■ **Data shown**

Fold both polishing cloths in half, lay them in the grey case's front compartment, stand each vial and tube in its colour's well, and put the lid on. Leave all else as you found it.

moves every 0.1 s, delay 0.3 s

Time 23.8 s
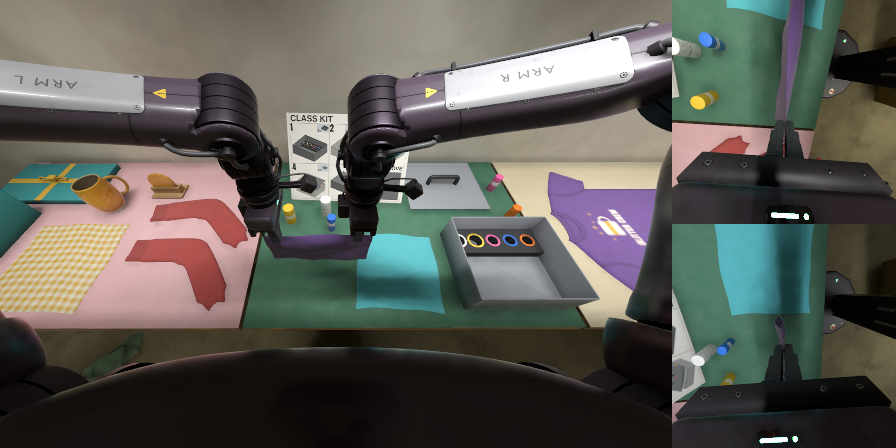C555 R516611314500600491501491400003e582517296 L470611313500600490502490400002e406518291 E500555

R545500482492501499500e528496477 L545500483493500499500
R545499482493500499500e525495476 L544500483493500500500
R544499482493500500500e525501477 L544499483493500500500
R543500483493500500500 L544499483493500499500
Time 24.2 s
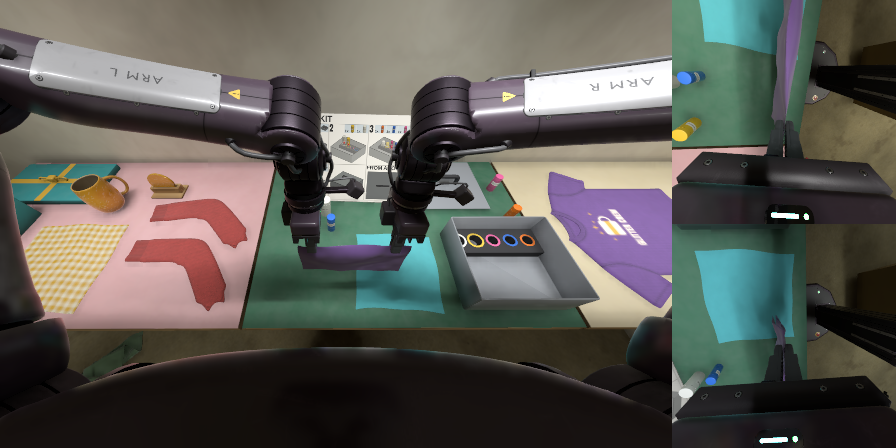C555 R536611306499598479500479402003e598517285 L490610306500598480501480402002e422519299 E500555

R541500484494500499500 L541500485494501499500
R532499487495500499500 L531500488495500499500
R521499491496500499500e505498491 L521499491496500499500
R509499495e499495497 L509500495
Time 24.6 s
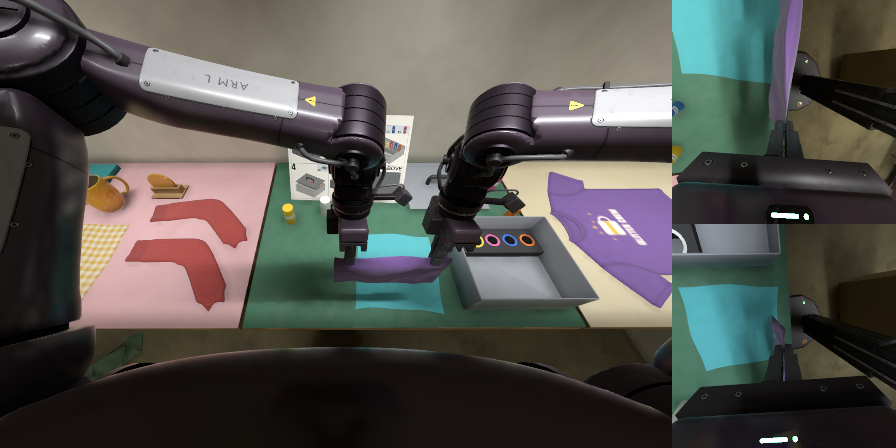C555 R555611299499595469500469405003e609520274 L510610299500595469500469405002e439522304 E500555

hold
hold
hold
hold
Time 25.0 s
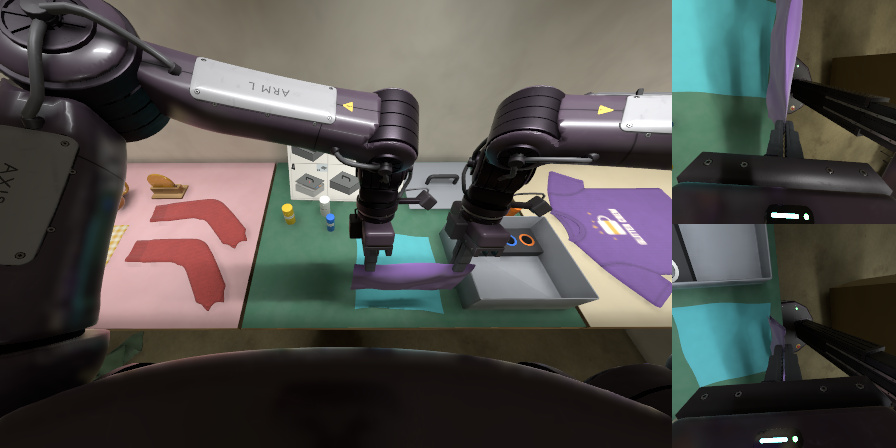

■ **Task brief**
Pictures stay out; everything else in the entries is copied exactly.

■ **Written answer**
Fold both polishing cloths in half, lay them in the grey case's front compartment, stand each vial and tube in its colour's well, and put the lid on. Leave all else as you found it.

moves every 0.1 s, delay 0.3 s

Time 23.8 s
C555 R516611314500600491501491400003e582517296 L470611313500600490502490400002e406518291 E500555

R545500482492501499500e528496477 L545500483493500499500
R545499482493500499500e525495476 L544500483493500500500
R544499482493500500500e525501477 L544499483493500500500
R543500483493500500500 L544499483493500499500
Time 24.2 s
C555 R536611306499598479500479402003e598517285 L490610306500598480501480402002e422519299 E500555

R541500484494500499500 L541500485494501499500
R532499487495500499500 L531500488495500499500
R521499491496500499500e505498491 L521499491496500499500
R509499495e499495497 L509500495
Time 24.6 s
C555 R555611299499595469500469405003e609520274 L510610299500595469500469405002e439522304 E500555

hold
hold
hold
hold
Time 25.0 s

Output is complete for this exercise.